Upstairs we smoked a bit more and took a cold shower. This time I sensed a bit of a change. Certain colors and objects were more tangy. Things had a vibrant edge that I didn’t realize was an option. I was very relaxed and the light fixture on our ceiling looked like a big candle breathing in and out. But I still wasn’t really high.
Downstairs the big wedding had begun, and the bride’s father proudly shook my hand welcoming Gene and me and we sat next to the little Afghan band listening to the exciting music and watching the women dance. Everyone was quite formal, the men were in one room, the women in the other, and the decorated car waited parked outside.
Now we took a nighttime walk.
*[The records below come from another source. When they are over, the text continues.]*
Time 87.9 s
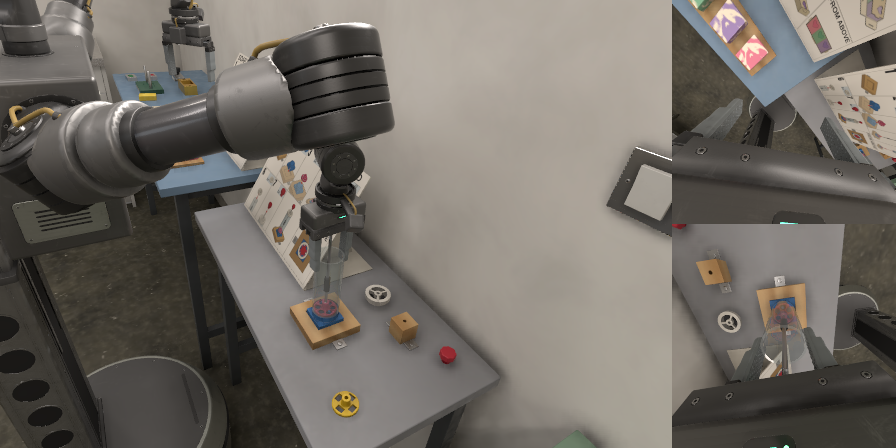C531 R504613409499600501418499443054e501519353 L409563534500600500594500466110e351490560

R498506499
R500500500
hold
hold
Chariots with torches charged through the darkness, men carried lanterns, shopkeepers and the work boys squatted around soup and bread, many Afghans were high or getting there, it was cool, and, like always, the wind howled. The night was a great experience and we wandered.
After a small melon, checking out the wedding once more, a cold shower with our sheets and making a nice wet bed, we commented on what a good day today was and, looking forward to tomorrow and wrapped in wet sheets, we went to sleep.